According to the first method, two fixed points are determined. These fixed points are conveniently found in nature and reproducible experiments values ​​. The distance between the fixed points is then divided equally by means of a temperature-dependent material or process properties: For example, the change in volume of mercury into 100 equal parts was divided in the Celsius scale, for the Fahrenheit scale, of the slightly different running volume change alcohol related.

In the second method, a fixed point, which is as previously defined by a material property (eg melting point of ice ) is sufficient. Now the distance ( scale mark to tick mark ) or the size of the unit must be set. A method that, despite some advantages could not be established, based on the change in volume of gases at constant pressure. As a unit of the temperature difference has been proposed by Rudolf plank corresponding to a change in volume by a factor of (1 1/ 273, 15). Such a logarithmic temperature scale extends to plus infinity to minus infinity. There is no absolute zero point is required, the determination of which is not exactly possible.

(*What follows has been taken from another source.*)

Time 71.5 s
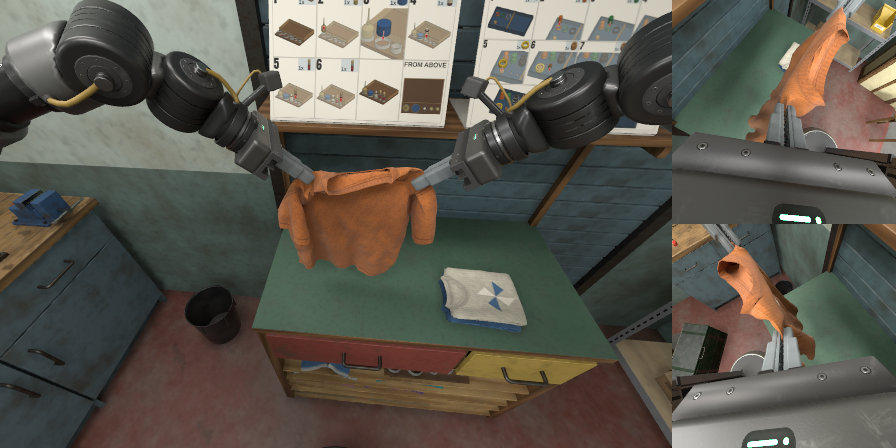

The most common temperature scales with their different characteristics are further tabulated below. Today's temperature scale is the " International Temperature Scale of 1990 " (ITS -90).

Scales with SI unit

The unit of thermodynamic temperature (symbol ) is the Kelvin with the unit symbol K. The Kelvin is an SI base unit. It is the 273.16te of the thermodynamic temperature of the triple point of water, in which co-exist its solid, liquid and gaseous phase. The zero point of the Kelvin scale is at absolute zero. The value 273.16 is chosen so because the triple point with a good approximation is 0.01 ° C and the absolute zero at -273.15 ° C.

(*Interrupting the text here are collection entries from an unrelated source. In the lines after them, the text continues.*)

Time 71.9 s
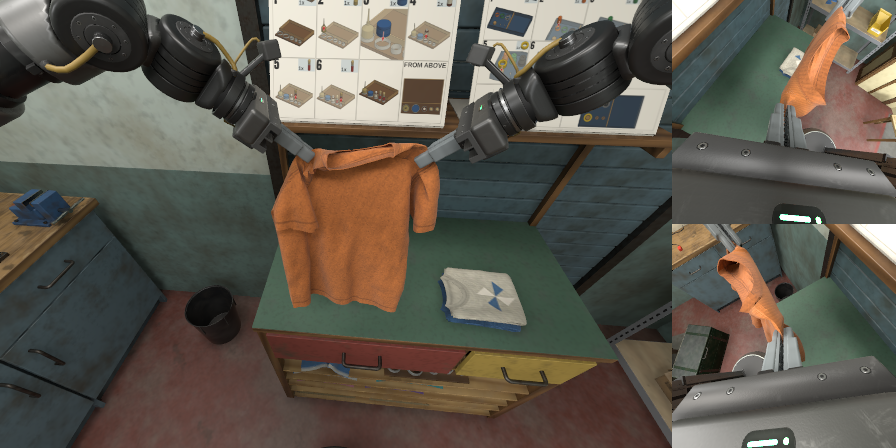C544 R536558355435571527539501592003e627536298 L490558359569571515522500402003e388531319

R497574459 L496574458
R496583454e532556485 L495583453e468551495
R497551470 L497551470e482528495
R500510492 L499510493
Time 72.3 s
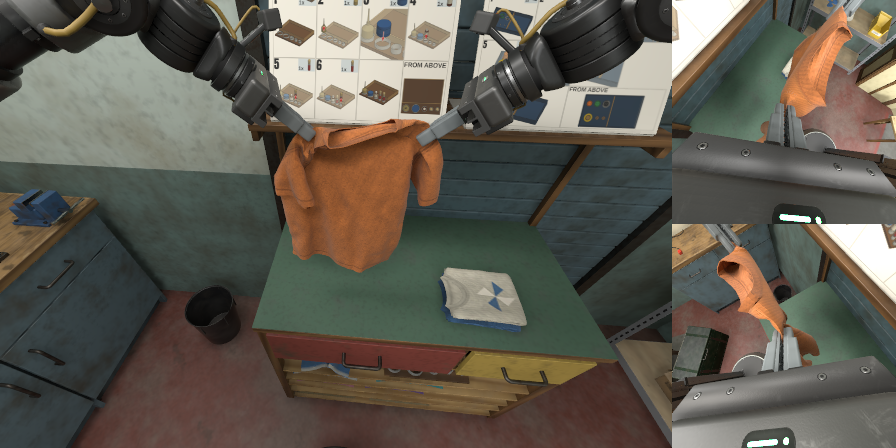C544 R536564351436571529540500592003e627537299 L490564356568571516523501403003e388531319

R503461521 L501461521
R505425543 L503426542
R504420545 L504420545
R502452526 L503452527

The Celsius temperature (symbol or ) no longer exists according to its modern definition, the empirical temperature of the historic Celsius scale on, but is the thermodynamic temperature of the Kelvin scale with smaller numerical values ​​to 273.15:

The unit 'degree Celsius (° C) is a derived SI unit. The degree Celsius is identical to Kelvin. Temperature differences are given in K; the difference between two Celsius temperatures can also be specified in ° C. The numerical value is the same in both cases.

Scales without SI unit

In the U.S., the Fahrenheit scale with the unit degrees Fahrenheit ( unit symbol: ° F ) is still very common. The absolute temperature in Fahrenheit base with degrees Rankine ( unit symbol: ° Ra ) refers. The Rankine scale has zero as the Kelvin scale at absolute zero temperature, in contrast to this, however, the scale intervals of the Fahrenheit scale.

Temperature examples

In the following table some examples are mentioned temperatures. Specific material values ​​can be taken from articles such as boiling point and melting point. Other examples are temperature (temperature) listed in Article magnitude.